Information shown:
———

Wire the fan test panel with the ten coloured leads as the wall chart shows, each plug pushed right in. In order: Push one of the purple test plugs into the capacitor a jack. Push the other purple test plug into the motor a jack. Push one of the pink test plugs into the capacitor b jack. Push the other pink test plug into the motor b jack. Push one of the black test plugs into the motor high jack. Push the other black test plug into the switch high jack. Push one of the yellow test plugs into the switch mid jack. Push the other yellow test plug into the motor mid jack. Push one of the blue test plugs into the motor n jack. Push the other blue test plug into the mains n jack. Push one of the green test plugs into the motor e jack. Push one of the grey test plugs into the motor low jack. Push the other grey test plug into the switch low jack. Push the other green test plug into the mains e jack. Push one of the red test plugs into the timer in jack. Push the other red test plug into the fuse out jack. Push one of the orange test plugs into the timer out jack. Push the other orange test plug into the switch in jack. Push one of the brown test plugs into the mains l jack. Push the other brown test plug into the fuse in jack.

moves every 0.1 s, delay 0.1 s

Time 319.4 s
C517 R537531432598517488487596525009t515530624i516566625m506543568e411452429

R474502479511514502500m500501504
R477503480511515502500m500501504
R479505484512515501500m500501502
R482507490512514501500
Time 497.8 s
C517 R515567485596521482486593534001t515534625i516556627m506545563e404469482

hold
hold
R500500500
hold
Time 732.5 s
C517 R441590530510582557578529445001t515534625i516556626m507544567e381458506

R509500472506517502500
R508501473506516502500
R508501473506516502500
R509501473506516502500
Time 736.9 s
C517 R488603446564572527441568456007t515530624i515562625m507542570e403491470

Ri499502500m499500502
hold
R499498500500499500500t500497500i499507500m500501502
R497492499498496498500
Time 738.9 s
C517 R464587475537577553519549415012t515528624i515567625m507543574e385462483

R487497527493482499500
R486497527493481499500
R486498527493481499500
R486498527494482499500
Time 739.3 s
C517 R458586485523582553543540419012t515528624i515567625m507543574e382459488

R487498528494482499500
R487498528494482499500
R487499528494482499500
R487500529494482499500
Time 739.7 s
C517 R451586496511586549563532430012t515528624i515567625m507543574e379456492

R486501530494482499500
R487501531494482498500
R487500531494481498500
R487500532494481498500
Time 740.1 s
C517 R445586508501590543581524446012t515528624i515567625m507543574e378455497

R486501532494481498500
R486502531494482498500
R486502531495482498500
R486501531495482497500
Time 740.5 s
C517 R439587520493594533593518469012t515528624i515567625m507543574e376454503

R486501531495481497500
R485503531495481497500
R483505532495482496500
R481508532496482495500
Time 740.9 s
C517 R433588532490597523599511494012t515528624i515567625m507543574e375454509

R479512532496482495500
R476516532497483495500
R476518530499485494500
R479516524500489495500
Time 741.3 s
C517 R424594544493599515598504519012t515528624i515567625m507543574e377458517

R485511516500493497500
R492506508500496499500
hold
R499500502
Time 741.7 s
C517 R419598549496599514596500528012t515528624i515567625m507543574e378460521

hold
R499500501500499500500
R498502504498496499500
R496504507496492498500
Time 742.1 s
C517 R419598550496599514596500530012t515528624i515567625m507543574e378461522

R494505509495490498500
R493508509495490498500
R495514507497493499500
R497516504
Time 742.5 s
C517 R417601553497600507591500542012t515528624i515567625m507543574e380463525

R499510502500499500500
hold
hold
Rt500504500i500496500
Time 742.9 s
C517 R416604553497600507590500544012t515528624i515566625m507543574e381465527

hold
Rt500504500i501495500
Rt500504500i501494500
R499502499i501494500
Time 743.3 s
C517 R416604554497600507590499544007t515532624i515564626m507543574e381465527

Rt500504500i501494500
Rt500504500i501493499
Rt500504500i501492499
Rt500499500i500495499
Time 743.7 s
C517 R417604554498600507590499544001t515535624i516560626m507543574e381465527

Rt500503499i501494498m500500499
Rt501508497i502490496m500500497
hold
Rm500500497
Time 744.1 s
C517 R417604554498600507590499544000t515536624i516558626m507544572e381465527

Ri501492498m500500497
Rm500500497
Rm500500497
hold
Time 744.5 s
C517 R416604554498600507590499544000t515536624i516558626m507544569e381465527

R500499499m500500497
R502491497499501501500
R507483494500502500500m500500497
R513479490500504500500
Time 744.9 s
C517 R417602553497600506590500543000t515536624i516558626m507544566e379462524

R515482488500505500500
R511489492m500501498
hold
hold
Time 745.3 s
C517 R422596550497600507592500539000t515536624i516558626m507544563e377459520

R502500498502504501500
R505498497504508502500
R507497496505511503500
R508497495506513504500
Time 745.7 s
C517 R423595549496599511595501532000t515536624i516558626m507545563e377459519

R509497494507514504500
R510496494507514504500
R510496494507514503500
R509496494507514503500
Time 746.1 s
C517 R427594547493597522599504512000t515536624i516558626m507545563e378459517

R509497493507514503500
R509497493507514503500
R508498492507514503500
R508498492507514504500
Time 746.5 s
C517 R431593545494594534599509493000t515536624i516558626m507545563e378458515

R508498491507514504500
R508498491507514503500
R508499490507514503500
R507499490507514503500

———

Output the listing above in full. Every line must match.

Wire the fan test panel with the ten coloured leads as the wall chart shows, each plug pushed right in. In order: Push one of the purple test plugs into the capacitor a jack. Push the other purple test plug into the motor a jack. Push one of the pink test plugs into the capacitor b jack. Push the other pink test plug into the motor b jack. Push one of the black test plugs into the motor high jack. Push the other black test plug into the switch high jack. Push one of the yellow test plugs into the switch mid jack. Push the other yellow test plug into the motor mid jack. Push one of the blue test plugs into the motor n jack. Push the other blue test plug into the mains n jack. Push one of the green test plugs into the motor e jack. Push one of the grey test plugs into the motor low jack. Push the other grey test plug into the switch low jack. Push the other green test plug into the mains e jack. Push one of the red test plugs into the timer in jack. Push the other red test plug into the fuse out jack. Push one of the orange test plugs into the timer out jack. Push the other orange test plug into the switch in jack. Push one of the brown test plugs into the mains l jack. Push the other brown test plug into the fuse in jack.

moves every 0.1 s, delay 0.1 s

Time 319.4 s
C517 R537531432598517488487596525009t515530624i516566625m506543568e411452429

R474502479511514502500m500501504
R477503480511515502500m500501504
R479505484512515501500m500501502
R482507490512514501500
Time 497.8 s
C517 R515567485596521482486593534001t515534625i516556627m506545563e404469482

hold
hold
R500500500
hold
Time 732.5 s
C517 R441590530510582557578529445001t515534625i516556626m507544567e381458506

R509500472506517502500
R508501473506516502500
R508501473506516502500
R509501473506516502500
Time 736.9 s
C517 R488603446564572527441568456007t515530624i515562625m507542570e403491470

Ri499502500m499500502
hold
R499498500500499500500t500497500i499507500m500501502
R497492499498496498500
Time 738.9 s
C517 R464587475537577553519549415012t515528624i515567625m507543574e385462483

R487497527493482499500
R486497527493481499500
R486498527493481499500
R486498527494482499500
Time 739.3 s
C517 R458586485523582553543540419012t515528624i515567625m507543574e382459488

R487498528494482499500
R487498528494482499500
R487499528494482499500
R487500529494482499500
Time 739.7 s
C517 R451586496511586549563532430012t515528624i515567625m507543574e379456492

R486501530494482499500
R487501531494482498500
R487500531494481498500
R487500532494481498500
Time 740.1 s
C517 R445586508501590543581524446012t515528624i515567625m507543574e378455497

R486501532494481498500
R486502531494482498500
R486502531495482498500
R486501531495482497500
Time 740.5 s
C517 R439587520493594533593518469012t515528624i515567625m507543574e376454503

R486501531495481497500
R485503531495481497500
R483505532495482496500
R481508532496482495500
Time 740.9 s
C517 R433588532490597523599511494012t515528624i515567625m507543574e375454509

R479512532496482495500
R476516532497483495500
R476518530499485494500
R479516524500489495500
Time 741.3 s
C517 R424594544493599515598504519012t515528624i515567625m507543574e377458517

R485511516500493497500
R492506508500496499500
hold
R499500502
Time 741.7 s
C517 R419598549496599514596500528012t515528624i515567625m507543574e378460521

hold
R499500501500499500500
R498502504498496499500
R496504507496492498500
Time 742.1 s
C517 R419598550496599514596500530012t515528624i515567625m507543574e378461522

R494505509495490498500
R493508509495490498500
R495514507497493499500
R497516504
Time 742.5 s
C517 R417601553497600507591500542012t515528624i515567625m507543574e380463525

R499510502500499500500
hold
hold
Rt500504500i500496500
Time 742.9 s
C517 R416604553497600507590500544012t515528624i515566625m507543574e381465527

hold
Rt500504500i501495500
Rt500504500i501494500
R499502499i501494500
Time 743.3 s
C517 R416604554497600507590499544007t515532624i515564626m507543574e381465527

Rt500504500i501494500
Rt500504500i501493499
Rt500504500i501492499
Rt500499500i500495499
Time 743.7 s
C517 R417604554498600507590499544001t515535624i516560626m507543574e381465527

Rt500503499i501494498m500500499
Rt501508497i502490496m500500497
hold
Rm500500497
Time 744.1 s
C517 R417604554498600507590499544000t515536624i516558626m507544572e381465527

Ri501492498m500500497
Rm500500497
Rm500500497
hold
Time 744.5 s
C517 R416604554498600507590499544000t515536624i516558626m507544569e381465527

R500499499m500500497
R502491497499501501500
R507483494500502500500m500500497
R513479490500504500500
Time 744.9 s
C517 R417602553497600506590500543000t515536624i516558626m507544566e379462524

R515482488500505500500
R511489492m500501498
hold
hold
Time 745.3 s
C517 R422596550497600507592500539000t515536624i516558626m507544563e377459520

R502500498502504501500
R505498497504508502500
R507497496505511503500
R508497495506513504500
Time 745.7 s
C517 R423595549496599511595501532000t515536624i516558626m507545563e377459519

R509497494507514504500
R510496494507514504500
R510496494507514503500
R509496494507514503500
Time 746.1 s
C517 R427594547493597522599504512000t515536624i516558626m507545563e378459517

R509497493507514503500
R509497493507514503500
R508498492507514503500
R508498492507514504500
Time 746.5 s
C517 R431593545494594534599509493000t515536624i516558626m507545563e378458515

R508498491507514504500
R508498491507514503500
R508499490507514503500
R507499490507514503500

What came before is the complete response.